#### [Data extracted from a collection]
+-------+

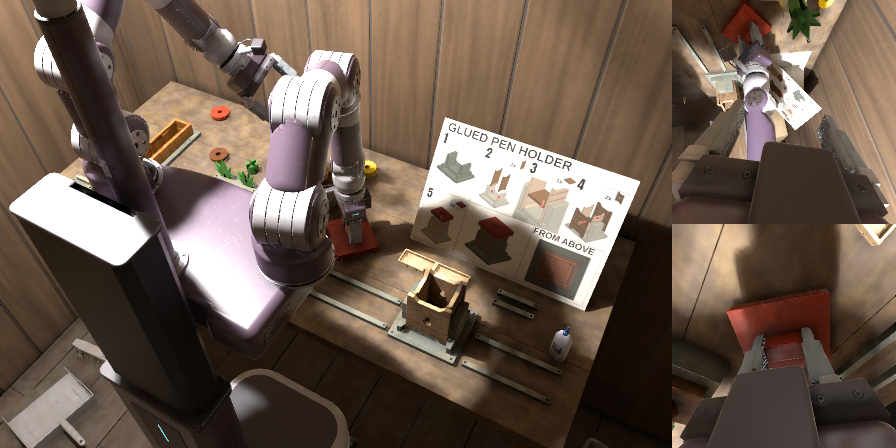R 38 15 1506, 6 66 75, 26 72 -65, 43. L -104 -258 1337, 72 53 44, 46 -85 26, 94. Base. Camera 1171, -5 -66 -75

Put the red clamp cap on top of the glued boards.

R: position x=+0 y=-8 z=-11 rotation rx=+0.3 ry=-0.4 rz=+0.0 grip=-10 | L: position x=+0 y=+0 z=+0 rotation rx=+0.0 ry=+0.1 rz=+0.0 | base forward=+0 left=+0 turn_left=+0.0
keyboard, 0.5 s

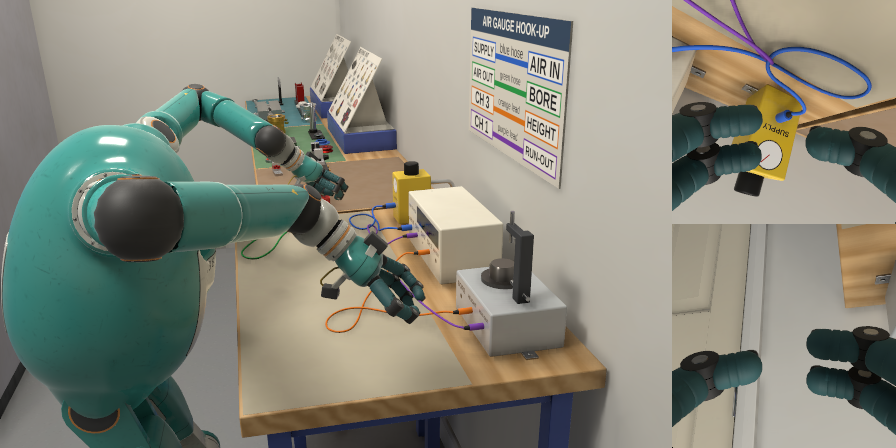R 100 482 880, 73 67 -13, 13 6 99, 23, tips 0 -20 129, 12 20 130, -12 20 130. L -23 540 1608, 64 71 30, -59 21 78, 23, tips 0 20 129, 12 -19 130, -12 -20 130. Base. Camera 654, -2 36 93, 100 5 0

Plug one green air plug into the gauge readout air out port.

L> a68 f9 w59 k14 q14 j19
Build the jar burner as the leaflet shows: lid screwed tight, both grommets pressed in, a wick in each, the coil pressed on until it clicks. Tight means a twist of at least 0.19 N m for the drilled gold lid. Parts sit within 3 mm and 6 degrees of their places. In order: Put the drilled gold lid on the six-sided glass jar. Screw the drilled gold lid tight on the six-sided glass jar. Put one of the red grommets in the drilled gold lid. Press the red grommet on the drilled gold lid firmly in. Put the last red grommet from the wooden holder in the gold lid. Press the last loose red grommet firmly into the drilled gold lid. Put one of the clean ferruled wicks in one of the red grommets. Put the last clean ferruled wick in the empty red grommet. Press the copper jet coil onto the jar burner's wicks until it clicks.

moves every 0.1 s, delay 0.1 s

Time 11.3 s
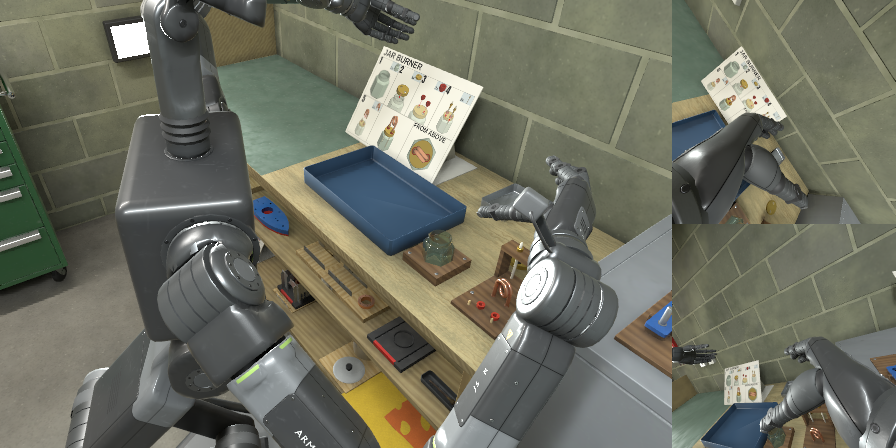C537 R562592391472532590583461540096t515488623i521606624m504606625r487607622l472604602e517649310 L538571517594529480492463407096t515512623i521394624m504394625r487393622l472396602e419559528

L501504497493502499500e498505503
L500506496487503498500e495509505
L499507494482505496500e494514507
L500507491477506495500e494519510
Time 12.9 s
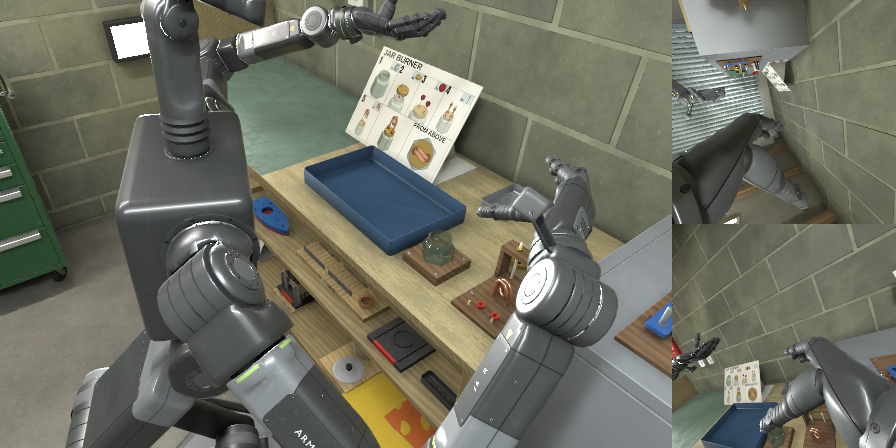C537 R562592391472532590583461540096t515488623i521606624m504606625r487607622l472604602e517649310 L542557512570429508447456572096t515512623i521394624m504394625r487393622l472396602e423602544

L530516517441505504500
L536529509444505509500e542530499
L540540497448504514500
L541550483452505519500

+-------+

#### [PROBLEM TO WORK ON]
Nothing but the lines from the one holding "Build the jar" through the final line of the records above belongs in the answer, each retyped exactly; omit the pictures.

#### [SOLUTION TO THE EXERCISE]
Build the jar burner as the leaflet shows: lid screwed tight, both grommets pressed in, a wick in each, the coil pressed on until it clicks. Tight means a twist of at least 0.19 N m for the drilled gold lid. Parts sit within 3 mm and 6 degrees of their places. In order: Put the drilled gold lid on the six-sided glass jar. Screw the drilled gold lid tight on the six-sided glass jar. Put one of the red grommets in the drilled gold lid. Press the red grommet on the drilled gold lid firmly in. Put the last red grommet from the wooden holder in the gold lid. Press the last loose red grommet firmly into the drilled gold lid. Put one of the clean ferruled wicks in one of the red grommets. Put the last clean ferruled wick in the empty red grommet. Press the copper jet coil onto the jar burner's wicks until it clicks.

moves every 0.1 s, delay 0.1 s

Time 11.3 s
C537 R562592391472532590583461540096t515488623i521606624m504606625r487607622l472604602e517649310 L538571517594529480492463407096t515512623i521394624m504394625r487393622l472396602e419559528

L501504497493502499500e498505503
L500506496487503498500e495509505
L499507494482505496500e494514507
L500507491477506495500e494519510
Time 12.9 s
C537 R562592391472532590583461540096t515488623i521606624m504606625r487607622l472604602e517649310 L542557512570429508447456572096t515512623i521394624m504394625r487393622l472396602e423602544

L530516517441505504500
L536529509444505509500e542530499
L540540497448504514500
L541550483452505519500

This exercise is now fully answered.